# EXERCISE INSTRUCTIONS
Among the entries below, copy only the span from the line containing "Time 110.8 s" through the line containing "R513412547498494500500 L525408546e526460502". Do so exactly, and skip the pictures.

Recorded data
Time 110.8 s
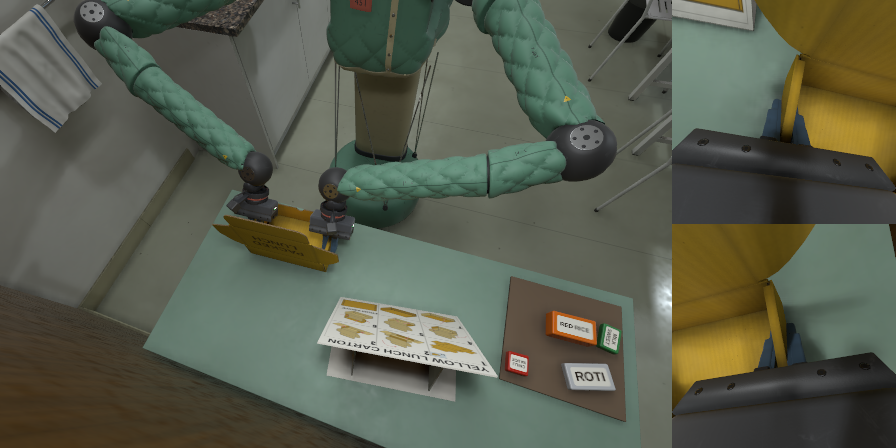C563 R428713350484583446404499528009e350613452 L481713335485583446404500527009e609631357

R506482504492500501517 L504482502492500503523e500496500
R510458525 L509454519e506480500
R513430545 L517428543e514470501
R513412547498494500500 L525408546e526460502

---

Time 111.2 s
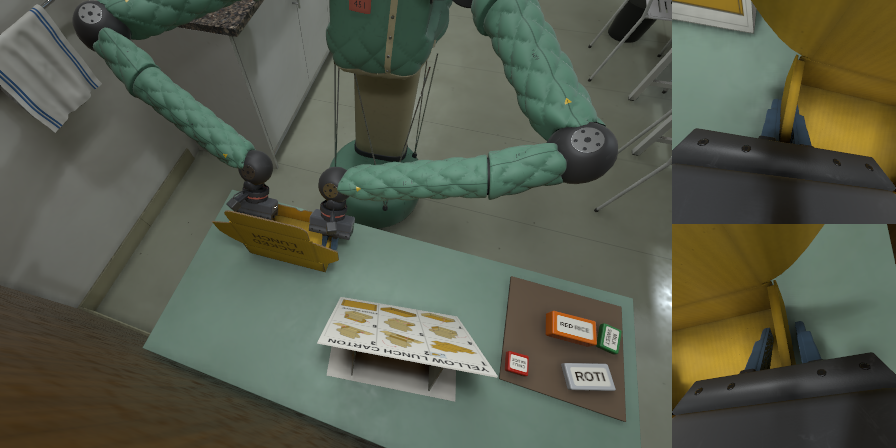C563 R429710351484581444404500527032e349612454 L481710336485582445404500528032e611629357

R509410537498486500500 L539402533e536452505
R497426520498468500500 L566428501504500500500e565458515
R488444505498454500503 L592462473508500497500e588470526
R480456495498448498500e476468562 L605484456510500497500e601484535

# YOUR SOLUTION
Time 110.8 s
C563 R428713350484583446404499528009e350613452 L481713335485583446404500527009e609631357

R506482504492500501517 L504482502492500503523e500496500
R510458525 L509454519e506480500
R513430545 L517428543e514470501
R513412547498494500500 L525408546e526460502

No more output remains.